- Interactive map of Californios

Restaurant information
- Established: January 2015; 11 years ago
- Owners: Val M. Cantu; Carolyn Cantu; Charlotte Randolph;
- Head chef: Val M. Cantu
- Food type: Mexican and northern California
- Rating: (2026) (2017–2025) (2015–2017)
- Location: 355 11th Street, SoMa (2021–present) 3115 22nd Street, Mission District (2015–2020), San Francisco, San Francisco, California, 94103 (2021–present) 94110 (2015–2020), United States
- Coordinates: 37°46′17″N 122°24′47″W﻿ / ﻿37.77141°N 122.41296°W
- Seating capacity: ≤50 (2021–present) 24 (2015–2021)
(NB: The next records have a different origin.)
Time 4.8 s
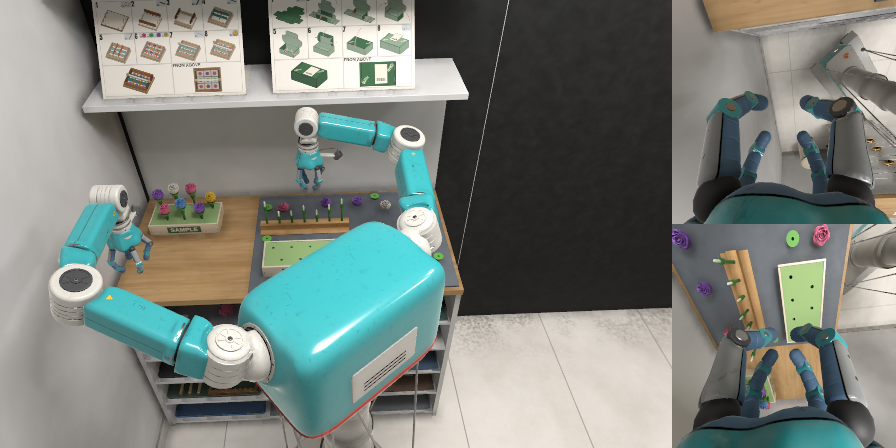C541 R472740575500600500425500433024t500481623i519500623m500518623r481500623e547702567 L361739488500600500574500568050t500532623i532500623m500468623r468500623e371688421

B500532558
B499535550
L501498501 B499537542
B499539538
= Californios (restaurant) =

Michelin-starred Mexican restaurant in San Francisco, California

Californios is a Michelin-starred restaurant in San Francisco, California, serving Mexican cuisine. Its head chef is Val M. Cantú, one of the restaurant's co-owners. Californios earned its first Michelin star in 2015 and its second in 2017, becoming the first US restaurant serving Mexican cuisine to earn two Michelin stars. In 2026 it was awarded a third star, becoming the first Mexican restaurant in the world with three Michelin stars. Its original Mission District location closed in 2020. The restaurant relocated to the South of Market (SoMa) neighborhood in early 2021.

==History==
Val M. Cantu ran a series of Mexican pop-up restaurants called Californios for two years. He then opened the permanent location using the same name in the Mission District in January 2015. Californios's seating capacity was eighteen in the dining room and six at the chef's counter. The interior design was dark, and windows were tinted.

Amid the COVID-19 pandemic, Californios's original location closed in 2020. The restaurant in early 2021 was relocated to the South of Market (SoMa) neighborhood.

The restaurant's capacity was doubled to about fifty seats later that year. The SoMa location's size is 4959 sqft, including an 1742 sqft outdoor patio.

==Menu==
Cantu's family ran a Mexican restaurant in Brownwood, Texas, where he was raised. His recipes have blended Mexican and northern Californian cuisines and have been inspired by his "Nani" Rosa. The menu is prix fixe and changes in response to seasonal availability of ingredients.

==Reception==
Californios received its first Michelin star in October 2015 and its second in October 2017, becoming the first Mexican restaurant in the US to earn two Michelin stars. Until June 2026, it had remained the only two-Michelin-starred Mexican restaurant in the US. On June 24, 2026, the restaurant earned its third star, making it the first ever Mexican restaurant in the world with three Michelin stars.

==Chef and restaurateur==
Val M. Cantu graduated in 2006 from the University of Texas at Austin, where he studied business and English literature. Cantu began his hospitality career by working for a Japanese restaurant Uchi in Austin, Texas, and worked for other restaurants, such as a Mexican restaurant Pujol in Mexico City and a California-inspired restaurant Sons & Daughters as a sous chef in San Francisco. While working for Uchi, he attended Austin Community College.

Cantu, his wife Carolyn, and his sister-in-law Charlotte Randolph, beverage director of Californios and former employee of another restaurant The French Laundry, have co-owned the restaurant throughout its run in old and new locations.

Food & Wine magazine named him one of "Best New Chefs" of 2017.